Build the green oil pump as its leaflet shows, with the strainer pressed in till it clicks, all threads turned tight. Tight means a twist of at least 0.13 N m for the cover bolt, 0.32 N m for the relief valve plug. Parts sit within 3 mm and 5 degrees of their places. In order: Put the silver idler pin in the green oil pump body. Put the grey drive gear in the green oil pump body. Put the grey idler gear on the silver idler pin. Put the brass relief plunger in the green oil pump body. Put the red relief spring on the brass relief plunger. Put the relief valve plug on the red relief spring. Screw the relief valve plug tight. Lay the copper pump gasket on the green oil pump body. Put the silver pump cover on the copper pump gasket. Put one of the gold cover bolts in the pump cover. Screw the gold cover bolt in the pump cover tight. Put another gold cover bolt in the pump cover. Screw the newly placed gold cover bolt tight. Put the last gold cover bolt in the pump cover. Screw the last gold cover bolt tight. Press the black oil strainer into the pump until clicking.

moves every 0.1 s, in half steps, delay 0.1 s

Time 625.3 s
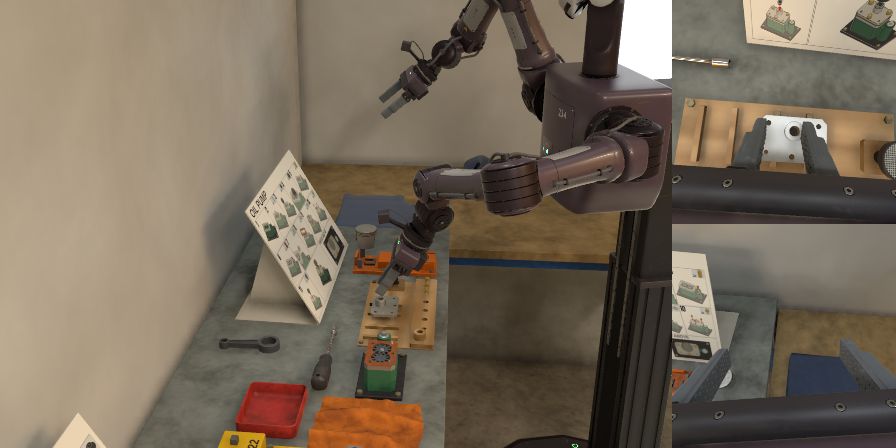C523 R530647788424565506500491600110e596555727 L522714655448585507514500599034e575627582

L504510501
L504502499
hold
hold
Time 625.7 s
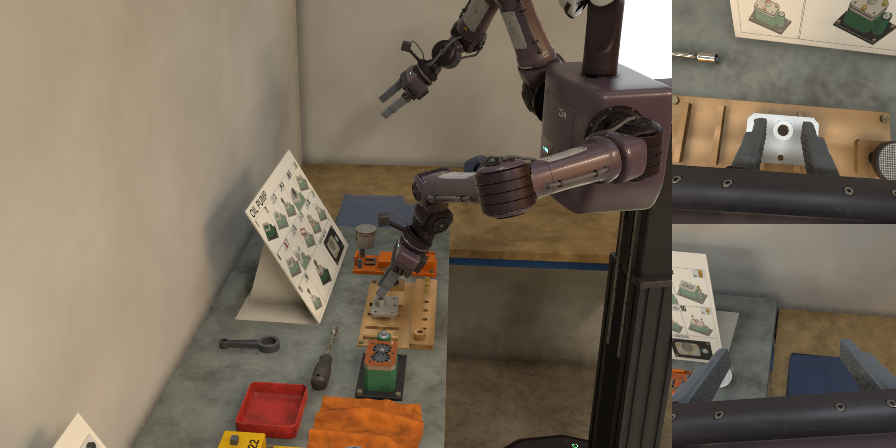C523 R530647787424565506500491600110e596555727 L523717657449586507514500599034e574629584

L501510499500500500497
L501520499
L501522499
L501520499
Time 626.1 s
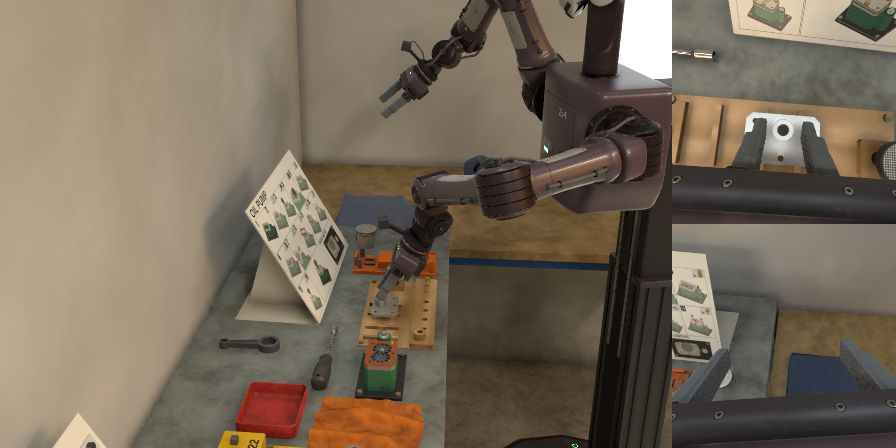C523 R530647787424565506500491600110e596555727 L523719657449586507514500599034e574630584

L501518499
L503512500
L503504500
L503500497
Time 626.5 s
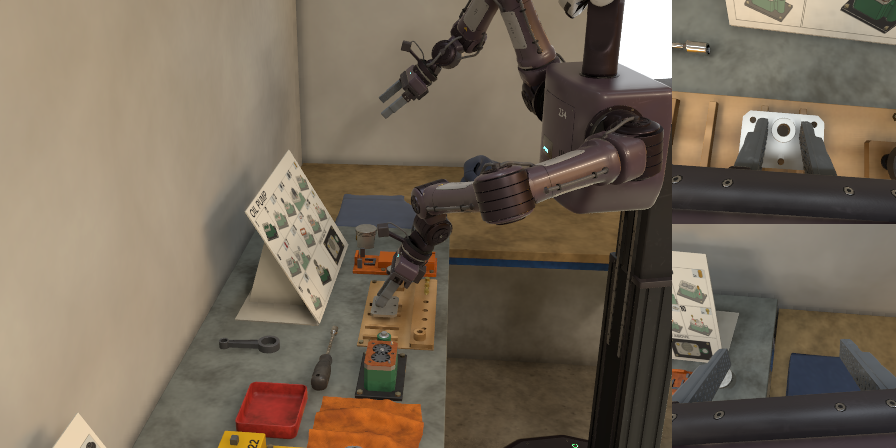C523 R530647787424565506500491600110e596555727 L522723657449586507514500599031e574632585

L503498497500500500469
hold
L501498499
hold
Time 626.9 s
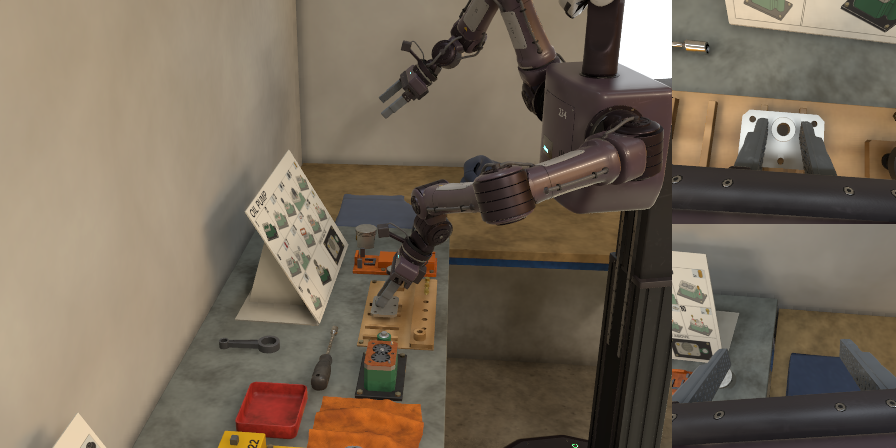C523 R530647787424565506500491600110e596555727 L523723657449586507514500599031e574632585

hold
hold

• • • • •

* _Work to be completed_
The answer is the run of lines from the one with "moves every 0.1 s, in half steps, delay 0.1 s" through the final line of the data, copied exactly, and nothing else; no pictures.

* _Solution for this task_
moves every 0.1 s, in half steps, delay 0.1 s

Time 625.3 s
C523 R530647788424565506500491600110e596555727 L522714655448585507514500599034e575627582

L504510501
L504502499
hold
hold
Time 625.7 s
C523 R530647787424565506500491600110e596555727 L523717657449586507514500599034e574629584

L501510499500500500497
L501520499
L501522499
L501520499
Time 626.1 s
C523 R530647787424565506500491600110e596555727 L523719657449586507514500599034e574630584

L501518499
L503512500
L503504500
L503500497
Time 626.5 s
C523 R530647787424565506500491600110e596555727 L522723657449586507514500599031e574632585

L503498497500500500469
hold
L501498499
hold
Time 626.9 s
C523 R530647787424565506500491600110e596555727 L523723657449586507514500599031e574632585

hold
hold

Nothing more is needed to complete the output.